Surinaamse president Santokhi belooft dat bevolking deel van olie-inkomsten krijgt

Olie moest en zou Suriname uit het economische slop trekken, beloofde president Chan Santokhi rond de verkiezingen in 2020. Inmiddels wordt steeds duidelijker hoe hij dat voor zich ziet: Surinamers moeten gaan meedelen in de winsten uit de oliewinning uit het gigantische — maar nog te realiseren — Gran Morgu-veld voor de Surinaamse kust.

Dat maakte Santokhi maandag bekend tijdens een viering van het 49ste van Nederland onafhankelijke jaar, meldt persbureau AFP.
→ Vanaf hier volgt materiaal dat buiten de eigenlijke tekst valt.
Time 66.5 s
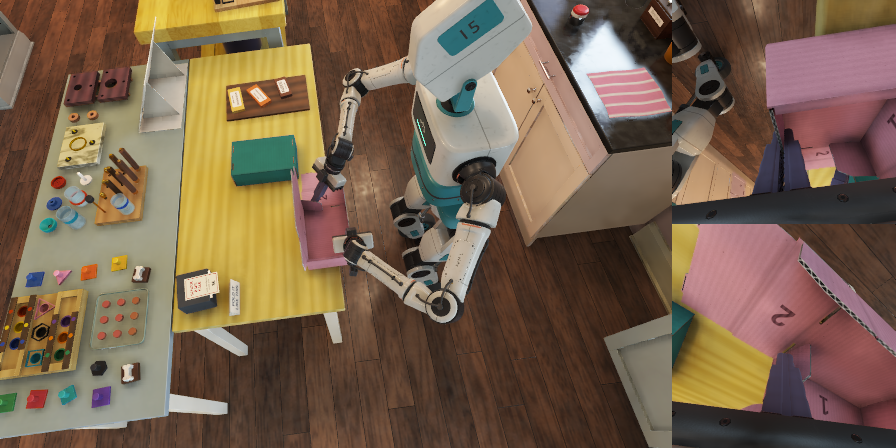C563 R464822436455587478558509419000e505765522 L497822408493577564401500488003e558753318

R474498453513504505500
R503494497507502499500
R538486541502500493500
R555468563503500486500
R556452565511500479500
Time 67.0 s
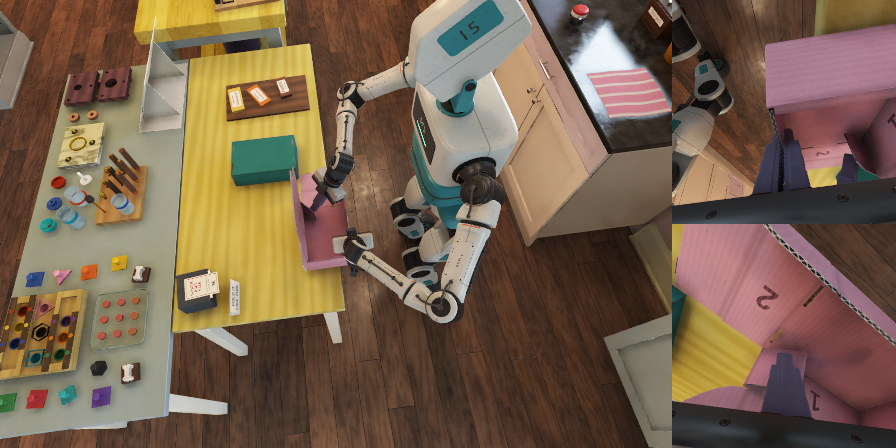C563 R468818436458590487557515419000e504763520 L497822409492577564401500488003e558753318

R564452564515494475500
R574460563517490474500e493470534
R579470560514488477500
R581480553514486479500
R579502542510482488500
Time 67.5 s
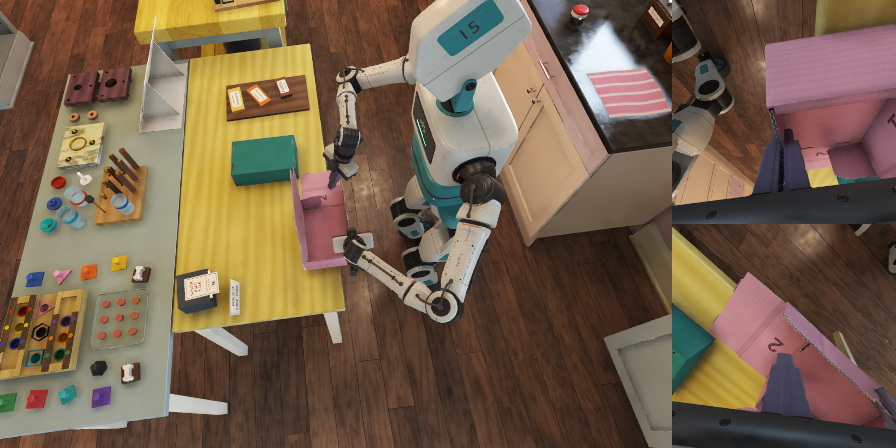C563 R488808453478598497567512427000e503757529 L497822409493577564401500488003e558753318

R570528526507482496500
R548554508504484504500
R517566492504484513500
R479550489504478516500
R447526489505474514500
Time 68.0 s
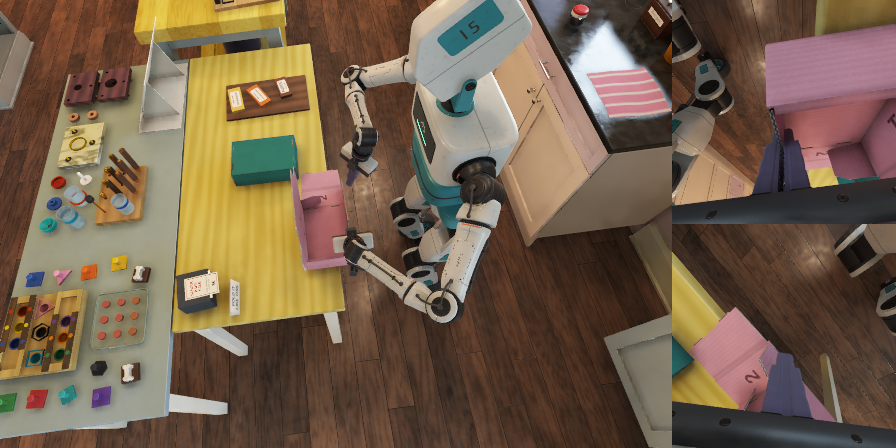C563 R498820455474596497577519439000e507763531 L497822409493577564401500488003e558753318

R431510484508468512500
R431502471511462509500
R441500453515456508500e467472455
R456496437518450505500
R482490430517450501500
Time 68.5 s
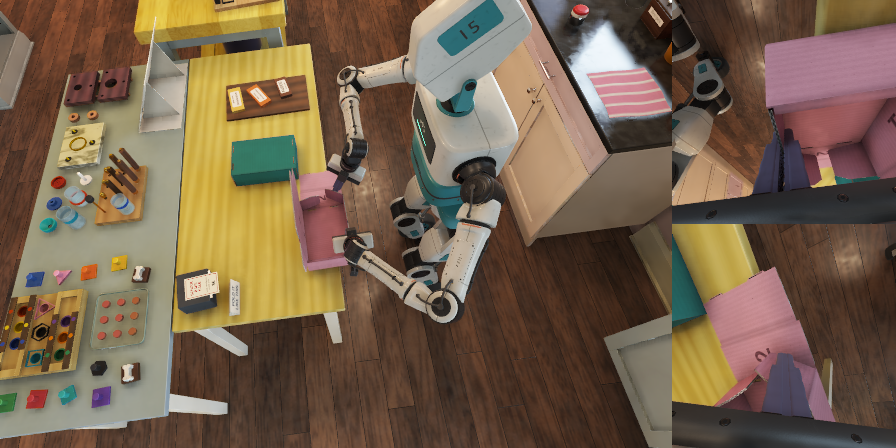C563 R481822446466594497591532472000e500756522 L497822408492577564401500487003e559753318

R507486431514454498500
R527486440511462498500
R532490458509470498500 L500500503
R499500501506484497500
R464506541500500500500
Zodra de olie uit het Gran Morgu-veld in vaten gestopt en verkocht wordt, naar verwachting vanaf 2028, krijgen alle ruim 600.000 Surinamers die in Suriname wonen een spaarbiljet van 750 Amerikaanse dollar (ruim 716 euro) met daarop een jaarlijkse rente van 7 procent, beloofde de president. „Iedereen zal profiteren van deze kans en niemand zal worden overgeslagen”, zei hij. „Jullie zijn mede-eigenaar van de olieopbrengsten.”

Grote olievondsten

De afgelopen jaren vonden het Franse TotalEnergies en het Amerikaanse Apache Corporation (APA) ver onder zeeniveau grote hoeveelheden olie op 150 kilometer van de Surinaamse kust. Dat leidde uiteindelijk tot de grootste buitenlandse investering ooit in het land: Total en APA maakten vorige maand bekend bijna 10 miljard euro te investeren in de productie van een drijvend olieplatform: het Gran Morgu-veld.

Vanaf 2028 moeten daar per dag 220.000 vaten met olie worden gevuld. Nu exporteert Suriname dagelijks zo’n 17.000 olievaten per dag. De Surinaamse overheid verwacht er 16 tot 26 miljard euro aan te gaan verdienen, afhankelijk van de olieprijs. Het project moet daarnaast voor duizenden banen zorgen.

Suriname zucht al jarenlang onder een zware economische recessie. In 2022 was de inflatie er ruim 52 procent, hoewel die inmiddels flink is teruggebracht. Het gemiddelde inkomen was vorig jaar omgerekend minder dan 100 euro per maand. Voor veel bewoners zijn voedsel, elektriciteit en brandstof veel te duur geworden. Uit woede bestormden honderden demonstranten vorig jaar het parlement en eisten het aftreden van Santokhi.

Optimisme

Na de deal met Total en APA was het optimisme bij de Surinaamse elite groot. „Niemand hoeft meer arm te zijn in Suriname”, zei Annand Jagesar, directeur van het Surinaamse staatsoliebedrijf. „Er zijn zoveel inkomsten uit dit project, (…) dat we een fijn leven gaan hebben.”

Nu Suriname een half jaar verwijderd is van nieuwe parlementsverkiezingen, doet Santokhi er alles aan om het wantrouwen bij de bevolking weg te nemen. Naast de spaarbiljetten, beloofde hij een deel van de olie-inkomsten onder te brengen in het Nationale Spaar- en Stabilisatiefonds en meer te investeren „in onderwijs, gezondheidszorg en welzijn”. Dat moet „op verstandige wijze” gebeuren, benadrukte hij, „zodat er duurzame resultaten uit voortkomen”.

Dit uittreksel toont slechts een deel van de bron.